Dossier

Das Bohrschiff Joides Resolution © Wikimedia Commons
5
Dossier

IODP/ICDP: Tiefschürfende Antworten auf bohrende Fragen

Dossier

31.03.2015
  • Von Mario Wasserfaller / APA-Science

  • Wien (APA-Science) - Sedimente, Minerale, tiefe Biosphäre: Vieles von dem, was Aufschlüsse über Struktur und Geschichte der Erde bringen kann, verbirgt sich tief unter der Erdoberfläche. Wertvolle Erkenntnisse über das Paläoklima, Impaktstrukturen oder Vulkane fördern die internationalen Großforschungsprogramme "International Continental Scientific Drilling Program (ICDP)" und "Integrated Ocean Drilling Program (IODP)" zutage. Österreichs finanzieller und wissenschaftlicher Anteil daran ist zwar verhältnismäßig klein, der "Output" jedoch unverhältnismäßig groß.

  • ICDP und IODP sind für den Impaktforscher Christian Köberl so etwas wie "die Eintrittskarte in die internationale geowissenschaftliche Großforschung", daher seien auch alle Unis in Österreich an denen es Geowissenschaften gibt, daran interessiert. Köberl konnte bereits mehrfach direkte Erfahrungen mit ICDP-Projekten sammeln, und das an den abgelegensten Orten: Vom Bosumtwi-Krater in Ghana über Chesapeake Bay (USA) bis zum nordostsibirischen Kratersee Elgygytgyn reichen seine Expeditionen.

  • Finanzierung gesichert

  • Österreich beteiligt sich seit 2001 (ICDP) beziehungsweise 2004 (IODP) an den beiden Programmen. Die Kosten der Mitgliedschaft betragen 50.000 US-Dollar (rd. 46.000 Euro) für ICDP und 100.000 Dollar für IODP, die Finanzierung wird im Auftrag des Wissenschaftsministeriums (BMWFW) über die Akademie der Wissenschaften (ÖAW) abgewickelt.

  • Wissenschafter aus Mitgliedsländern können Anträge für Projekte stellen, die dann evaluiert und entweder bewilligt oder abgelehnt werden.
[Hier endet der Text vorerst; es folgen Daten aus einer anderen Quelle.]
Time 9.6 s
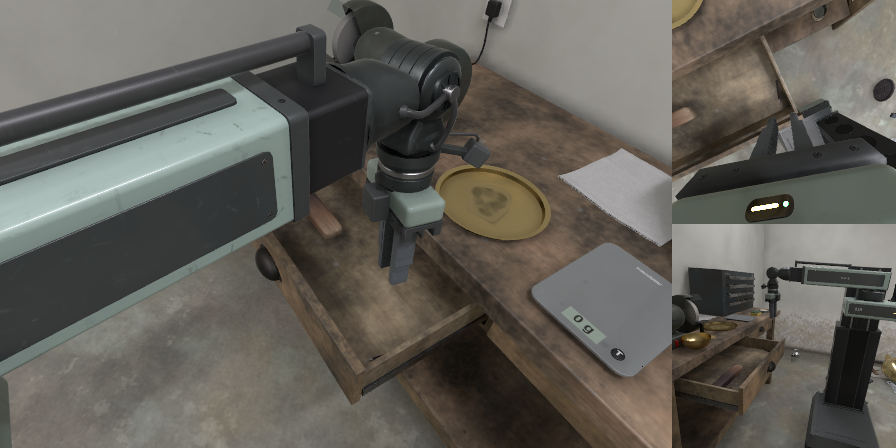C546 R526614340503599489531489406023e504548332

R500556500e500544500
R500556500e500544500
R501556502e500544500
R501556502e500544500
Gemessen am relativ niedrigen Mitgliedsbeitrag Österreichs könne die heimische Forscher-Community mehr als zufrieden sein, meint Köberl: "Das haben wir reichlich ausgenützt und wir haben eine ausgesprochen gute Rückflussrate, das heißt mehr Projekte als irgendein anderes Land unserer Größe", so der Direktor des Naturhistorischen Museums (NHM) und Professor an der Universität Wien.

  • Laut ICDP-Webseite hat Österreich bisher insgesamt 53 Projektteilnahmen zu verzeichnen. Anders als bei IODP muss man laut Werner Piller vom Institut für Erdwissenschaften an der Universität Graz beim kontinentalen Bohrprogramm auch Gelder mitbringen. Im Schnitt seien das etwa 50 Prozent der Bohrkosten, die andere Hälfte werde von ICDP gezahlt, das 24 Mitglieder inklusive UNESCO zählt.

  • IODP: 26 Nationen beteiligt

  • An IODP wiederum sind insgesamt 26 Nationen beteiligt. Österreich hat es insgesamt bisher auf vier Projektteilnahmen gebracht, ein fünftes Projekt ist für diesen Sommer geplant. "Wenn man hier dabei ist, ist man in der absoluten Top-Forschung integriert. Das ist einer der großen Vorteile - und, dass man bei einer großen Expedition dabei ist und einen bevorzugten Zugang zu den Proben hat", umreißt Piller, der Vertreter von ECORD (European Consortium for Ocean Research Drilling), dem europäischen Partner im wissenschaftlichen Beirat von IODP ist, im Gespräch mit APA-Science den wissenschaftlichen Nutzen einer Projektteilnahme.

  • Die gewonnenen Bohrkerne werden geochemisch analysiert und bilden so die Grundlage für weitreichende wissenschaftliche Arbeiten aus zahlreichen Disziplinen, allerdings ist der Zugang genau geregelt. "Die Materialen sind zunächst auf zwei Jahre gesperrt und dürfen nur von den Leuten verwendet werden, die bei der Expedition dabei waren. Wenn diese Periode vorbei ist, haben natürlich Mitglieder bevorzugten Zugang", so Piller. So sei es möglich, Proben ab der ersten Expedition von 1968 anzufordern und mit neuester Analysemethodik erneut zu untersuchen.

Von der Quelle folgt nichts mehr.